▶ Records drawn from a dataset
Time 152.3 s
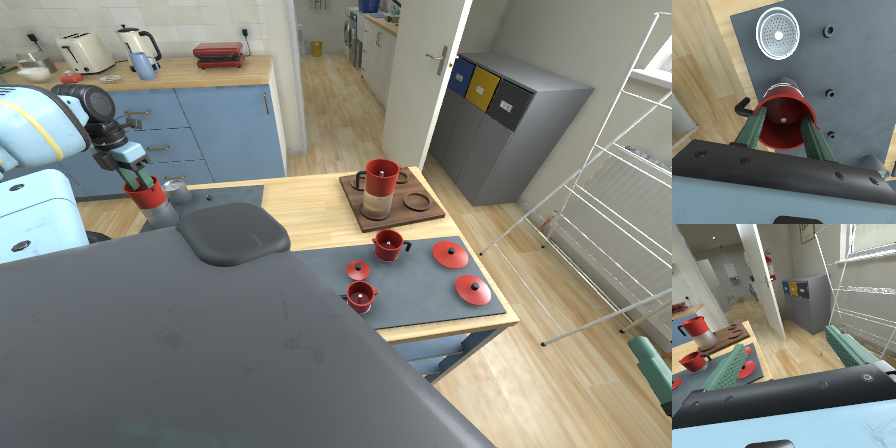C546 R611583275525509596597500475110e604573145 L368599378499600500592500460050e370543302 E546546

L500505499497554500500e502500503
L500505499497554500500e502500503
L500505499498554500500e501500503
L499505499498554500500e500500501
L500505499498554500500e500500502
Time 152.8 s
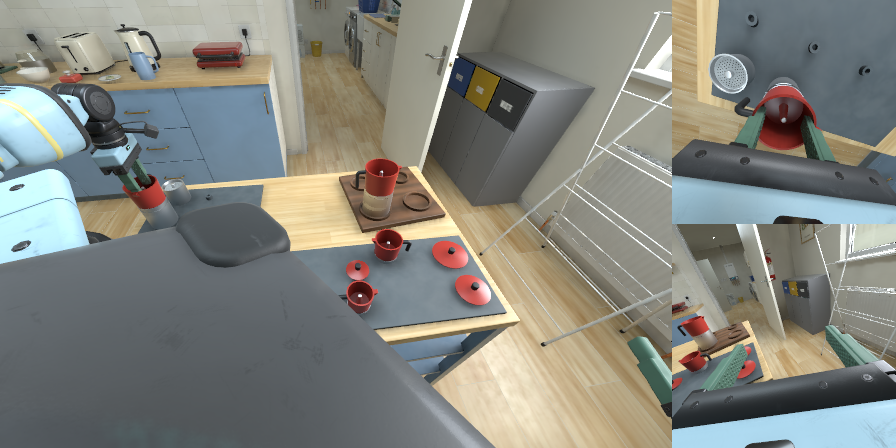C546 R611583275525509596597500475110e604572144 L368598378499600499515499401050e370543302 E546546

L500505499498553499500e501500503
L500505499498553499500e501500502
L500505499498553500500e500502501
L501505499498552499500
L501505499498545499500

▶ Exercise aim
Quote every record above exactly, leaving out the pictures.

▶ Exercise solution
Time 152.3 s
C546 R611583275525509596597500475110e604573145 L368599378499600500592500460050e370543302 E546546

L500505499497554500500e502500503
L500505499497554500500e502500503
L500505499498554500500e501500503
L499505499498554500500e500500501
L500505499498554500500e500500502
Time 152.8 s
C546 R611583275525509596597500475110e604572144 L368598378499600499515499401050e370543302 E546546

L500505499498553499500e501500503
L500505499498553499500e501500502
L500505499498553500500e500502501
L501505499498552499500
L501505499498545499500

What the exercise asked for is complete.